El domingo pasado, Marine Le Pen se unió a las críticas contras las sanciones, que calificó de “inapropiadas e irreflexivas”, a la par que atacaba las posturas supuestamente “belicosas” de la presidenta de la Comisión Europea, Ursula von der Leyen, respecto al conflicto de Ucrania y censuraba la visión “imperial” no de Rusia sino de... ¡la Unión Europea!

Esta semana también, una delegación del partido ultra Alternativa por Alemania (AdF) ha viajado a Moscú y tenía previsto hacerlo asimismo a la zona del Donbass ocupada por el ejército ruso para denunciar la información “tendenciosa” de Occidente sobre la guerra de Ucrania.
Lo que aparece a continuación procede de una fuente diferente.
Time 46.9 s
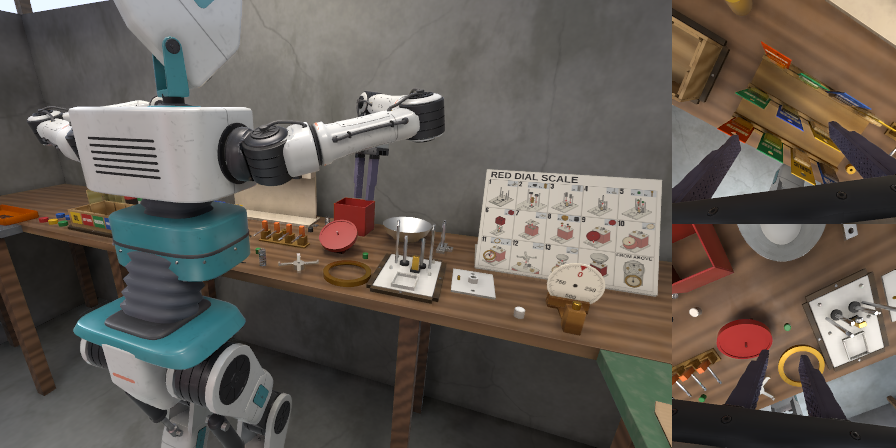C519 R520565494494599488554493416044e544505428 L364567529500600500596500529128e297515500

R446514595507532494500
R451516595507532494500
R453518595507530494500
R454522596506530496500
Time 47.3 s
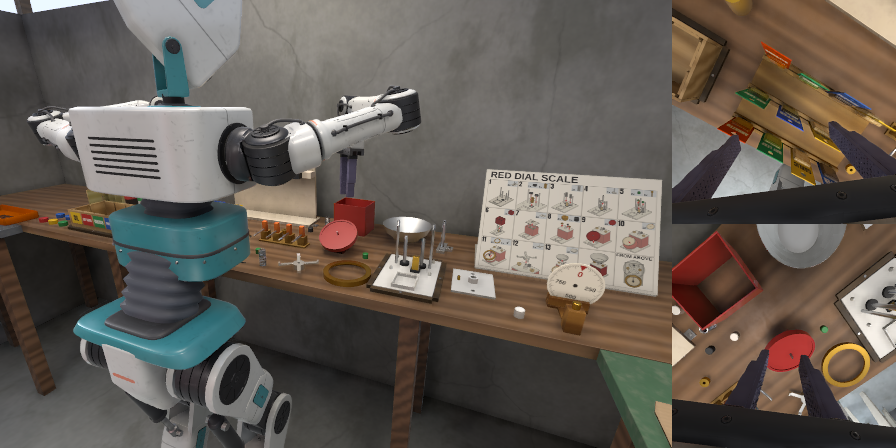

Mientras, en una Grecia en plena crisis política, el partido conservador Nueva Democracia, del primer ministro Kyrakos Mitsotakis, manifestaba por primera vez estar abierto a futuros pactos con el partido de ultraderecha Solución Griega, de Kyriakos Velopoulos, otro declarado prorruso y admirador del jefe del Kremlin...

Los emboscados de Putin en Europa no son muy numerosos, pero están en todas partes. Y en algunos países tienen, o pueden tener, un peso importante. Italia, país fundador de la UE y tercera economía de Europa, puede caer hoy en ese lado.